Follow-up questionnaire completion dates were missing in a small number of cases (
n = 2). In these instances, dates were imputed using the mean length of time between baseline and follow-up for the sample for the purpose of QALY and cost calculations. Missing information on age and gender were sourced from the linked hospital administrative data, where available (gender
n = 6, age
n = 35). For the remaining individuals with missing age (
n = 30) or missing baseline EQ-5D-5L (
n = 29), mean imputation was used to ensure independence from treatment allocation [
60].
For missing EQ-5D-5L and resource use data, we used multiple imputation by chained equations (ICE) to generate 50 imputed datasets assuming the data were missing at random. The independent variables specified in the imputation models were age, gender, treatment arm and baseline EQ-5D-5L. To account for non-normality, predictive mean matching was used which forces imputations to only take values observed in the original dataset. Multiple imputation (MI) was conducted using Stata’s ICE package, and analysis using Stata’s MI package.

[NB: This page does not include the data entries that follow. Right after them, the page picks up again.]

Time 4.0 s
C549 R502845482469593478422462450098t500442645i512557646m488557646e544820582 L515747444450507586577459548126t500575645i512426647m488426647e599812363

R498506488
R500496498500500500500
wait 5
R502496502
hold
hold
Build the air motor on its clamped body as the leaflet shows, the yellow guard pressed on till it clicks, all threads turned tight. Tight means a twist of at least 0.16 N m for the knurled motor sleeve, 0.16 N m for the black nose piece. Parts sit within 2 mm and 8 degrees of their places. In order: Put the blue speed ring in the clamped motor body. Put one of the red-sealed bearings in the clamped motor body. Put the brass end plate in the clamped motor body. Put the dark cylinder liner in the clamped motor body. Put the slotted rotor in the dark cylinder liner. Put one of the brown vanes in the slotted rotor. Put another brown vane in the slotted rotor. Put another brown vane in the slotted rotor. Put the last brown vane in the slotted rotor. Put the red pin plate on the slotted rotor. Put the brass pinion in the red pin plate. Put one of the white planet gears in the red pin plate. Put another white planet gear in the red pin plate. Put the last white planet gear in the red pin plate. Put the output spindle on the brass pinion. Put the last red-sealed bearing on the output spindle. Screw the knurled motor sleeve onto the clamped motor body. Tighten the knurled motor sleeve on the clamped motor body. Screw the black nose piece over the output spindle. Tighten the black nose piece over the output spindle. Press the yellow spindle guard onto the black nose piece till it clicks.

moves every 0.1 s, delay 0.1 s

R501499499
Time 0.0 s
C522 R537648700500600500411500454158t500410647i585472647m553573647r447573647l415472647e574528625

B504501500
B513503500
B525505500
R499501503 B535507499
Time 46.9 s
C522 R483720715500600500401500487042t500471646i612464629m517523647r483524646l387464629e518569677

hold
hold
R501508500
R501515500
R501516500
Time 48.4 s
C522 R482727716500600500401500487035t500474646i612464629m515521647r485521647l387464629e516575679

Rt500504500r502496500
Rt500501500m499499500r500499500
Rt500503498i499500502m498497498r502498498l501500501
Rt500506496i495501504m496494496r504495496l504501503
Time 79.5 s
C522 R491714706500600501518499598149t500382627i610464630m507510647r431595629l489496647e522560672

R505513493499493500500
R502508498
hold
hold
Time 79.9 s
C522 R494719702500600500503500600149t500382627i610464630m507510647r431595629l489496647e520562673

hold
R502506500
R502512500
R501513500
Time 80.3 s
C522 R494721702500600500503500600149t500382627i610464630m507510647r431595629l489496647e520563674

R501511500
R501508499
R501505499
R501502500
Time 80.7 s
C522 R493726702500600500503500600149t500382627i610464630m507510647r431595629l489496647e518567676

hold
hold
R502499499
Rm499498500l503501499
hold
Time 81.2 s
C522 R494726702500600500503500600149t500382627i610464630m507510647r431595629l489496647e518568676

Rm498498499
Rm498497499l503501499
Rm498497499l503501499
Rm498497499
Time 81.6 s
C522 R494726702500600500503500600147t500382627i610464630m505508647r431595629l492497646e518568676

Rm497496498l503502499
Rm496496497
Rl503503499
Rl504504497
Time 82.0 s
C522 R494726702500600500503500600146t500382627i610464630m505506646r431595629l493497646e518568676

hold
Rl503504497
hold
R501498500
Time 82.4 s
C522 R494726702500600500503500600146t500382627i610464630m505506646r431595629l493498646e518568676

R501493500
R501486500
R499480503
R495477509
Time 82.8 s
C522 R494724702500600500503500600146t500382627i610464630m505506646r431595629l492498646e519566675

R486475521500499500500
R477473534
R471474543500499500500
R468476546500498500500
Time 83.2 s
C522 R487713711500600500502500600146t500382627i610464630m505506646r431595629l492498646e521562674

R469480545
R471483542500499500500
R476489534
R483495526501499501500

The incremental cost-effectiveness ratio (ICER) was calculated, adjusting for age, gender, and baseline EQ-5D-5L index score [
61]. To assess uncertainty surrounding the estimates and to account for the typically skewed nature of cost data, incremental costs and QALYs were bootstrapped using pairwise bootstrapping with replacement using 10,000 replications. Cost-effectiveness planes plot these 10,000 bootstrap replications of the ICER estimates to illustrate the uncertainty around the point estimate of the ICER in probabilistic terms. Finally, cost-effectiveness acceptability curves (CEACs) were plotted to graphically represent the probability of the intervention being cost-effective across a range of cost-effectiveness thresholds.
The primary economic analysis was based on a comparison on the full sample with MI. A sensitivity analysis was performed using only the complete case sample for which there were no missing data. We also took advantage of the implementation delays to perform a further sensitivity analysis separating the trial period into two parts: baseline to 6 months follow-up, where no treatment had yet been received; and 6 months to 20 months follow-up, where we expect any treatment effects to occur. Stata version 14 was used in the analysis.